Wednesday, December 10, 2014
Federal government promises chip-enabled payment acceptance
Most credit cards in the U.S. have been replaced this year or will be replaced next year with cards that contain a special chip. Retailers are in the process of upgrading payment terminals to accept payments on these newer cards with entry of a PIN by the customer. The private sector is generally ahead of government entities in adoption of the new chip-and-PIN (also known as EMV) technology, but the Obama administration has announced that federal agencies will begin accepting EMV payments soon.

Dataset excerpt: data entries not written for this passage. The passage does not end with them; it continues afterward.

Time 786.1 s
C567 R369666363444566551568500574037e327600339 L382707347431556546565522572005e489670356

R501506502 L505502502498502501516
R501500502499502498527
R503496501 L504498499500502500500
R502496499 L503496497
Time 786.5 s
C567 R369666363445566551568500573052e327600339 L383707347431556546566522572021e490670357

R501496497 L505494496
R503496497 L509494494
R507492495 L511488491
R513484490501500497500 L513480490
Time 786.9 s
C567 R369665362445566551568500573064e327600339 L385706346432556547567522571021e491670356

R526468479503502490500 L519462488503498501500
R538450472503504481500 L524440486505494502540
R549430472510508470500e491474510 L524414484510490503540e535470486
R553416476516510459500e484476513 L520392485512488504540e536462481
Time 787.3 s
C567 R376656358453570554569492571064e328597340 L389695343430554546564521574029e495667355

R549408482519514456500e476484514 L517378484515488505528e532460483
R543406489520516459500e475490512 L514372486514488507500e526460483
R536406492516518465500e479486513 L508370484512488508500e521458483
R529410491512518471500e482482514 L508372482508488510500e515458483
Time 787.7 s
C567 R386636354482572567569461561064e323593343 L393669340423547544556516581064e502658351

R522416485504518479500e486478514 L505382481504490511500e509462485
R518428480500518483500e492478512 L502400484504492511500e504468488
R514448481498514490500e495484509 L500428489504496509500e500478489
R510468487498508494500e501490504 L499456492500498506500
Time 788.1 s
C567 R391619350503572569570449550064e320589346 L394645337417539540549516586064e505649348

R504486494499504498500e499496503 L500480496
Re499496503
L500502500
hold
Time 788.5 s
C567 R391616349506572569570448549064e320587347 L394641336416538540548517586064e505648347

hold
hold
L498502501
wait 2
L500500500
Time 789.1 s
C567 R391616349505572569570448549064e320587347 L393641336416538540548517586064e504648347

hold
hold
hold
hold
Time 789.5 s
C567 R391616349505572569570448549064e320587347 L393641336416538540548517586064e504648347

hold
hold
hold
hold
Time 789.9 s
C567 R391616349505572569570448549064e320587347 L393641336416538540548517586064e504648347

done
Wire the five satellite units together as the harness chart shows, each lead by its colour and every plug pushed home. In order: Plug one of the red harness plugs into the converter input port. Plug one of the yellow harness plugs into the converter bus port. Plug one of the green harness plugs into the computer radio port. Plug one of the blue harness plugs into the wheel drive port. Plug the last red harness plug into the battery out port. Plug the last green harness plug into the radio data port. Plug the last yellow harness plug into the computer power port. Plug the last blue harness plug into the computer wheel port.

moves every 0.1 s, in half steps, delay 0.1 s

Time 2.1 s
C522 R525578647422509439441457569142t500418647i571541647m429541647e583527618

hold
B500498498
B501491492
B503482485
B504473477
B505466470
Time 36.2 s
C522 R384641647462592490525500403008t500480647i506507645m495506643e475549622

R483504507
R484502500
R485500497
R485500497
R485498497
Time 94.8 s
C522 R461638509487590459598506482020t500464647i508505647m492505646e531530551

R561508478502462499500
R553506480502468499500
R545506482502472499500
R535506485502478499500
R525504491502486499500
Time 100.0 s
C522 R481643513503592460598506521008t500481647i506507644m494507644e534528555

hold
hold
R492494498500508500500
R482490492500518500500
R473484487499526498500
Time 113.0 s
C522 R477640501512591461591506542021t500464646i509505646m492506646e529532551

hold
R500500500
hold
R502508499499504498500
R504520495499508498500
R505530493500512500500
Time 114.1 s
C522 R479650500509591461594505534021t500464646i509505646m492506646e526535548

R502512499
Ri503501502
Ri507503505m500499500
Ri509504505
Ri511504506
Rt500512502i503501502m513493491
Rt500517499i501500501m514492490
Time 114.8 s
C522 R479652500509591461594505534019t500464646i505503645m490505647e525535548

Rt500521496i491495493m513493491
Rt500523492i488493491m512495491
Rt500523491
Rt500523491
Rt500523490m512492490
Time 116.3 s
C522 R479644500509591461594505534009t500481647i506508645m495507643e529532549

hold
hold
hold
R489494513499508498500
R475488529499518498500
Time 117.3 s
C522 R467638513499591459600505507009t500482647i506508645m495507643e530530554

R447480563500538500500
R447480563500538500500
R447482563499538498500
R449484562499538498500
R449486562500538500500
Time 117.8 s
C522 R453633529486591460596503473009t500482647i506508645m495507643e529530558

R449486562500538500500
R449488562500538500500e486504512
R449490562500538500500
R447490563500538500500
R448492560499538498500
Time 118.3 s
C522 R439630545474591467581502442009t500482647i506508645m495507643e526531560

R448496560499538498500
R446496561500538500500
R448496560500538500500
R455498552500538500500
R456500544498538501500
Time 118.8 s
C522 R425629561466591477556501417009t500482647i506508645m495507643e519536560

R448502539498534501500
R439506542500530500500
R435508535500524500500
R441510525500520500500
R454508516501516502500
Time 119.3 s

Specifically, the White House says any new "retail payment card terminals at federal agency facilities" must be chip enabled beginning January 1, 2015. I'm not sure what exactly this would include, and whether any federal facilities in the Atlanta area accept retail-style credit card payments. To the best of my knowledge, the Internal Revenue Service does not accept credit card payments for income taxes. The IRS accepts checks, electronic checks, and (according to their website) they accept cash payments with exact change at their two Atlanta-area offices. Perhaps gift shops at national parks would be included.
No EMV directives have come from the governor's office for state agency payment acceptance, and there is no requirement yet for cities or counties in Georgia to accept payments using EMV-enabled terminals. In October 2015, merchants including government entities that accept credit card payments will face greater liability in the event of credit card fraud committed as a result of credit card transactions made at terminals that aren't chip-and-PIN enabled.
Locally, Kroger has already installed the hardware necessary to accept EMV cards, but won't have the software ready to make it work until next year. Reportedly, Target, Walmart, Home Depot, and Walgreens will be able to accept chip and PIN payments in or before January 2015.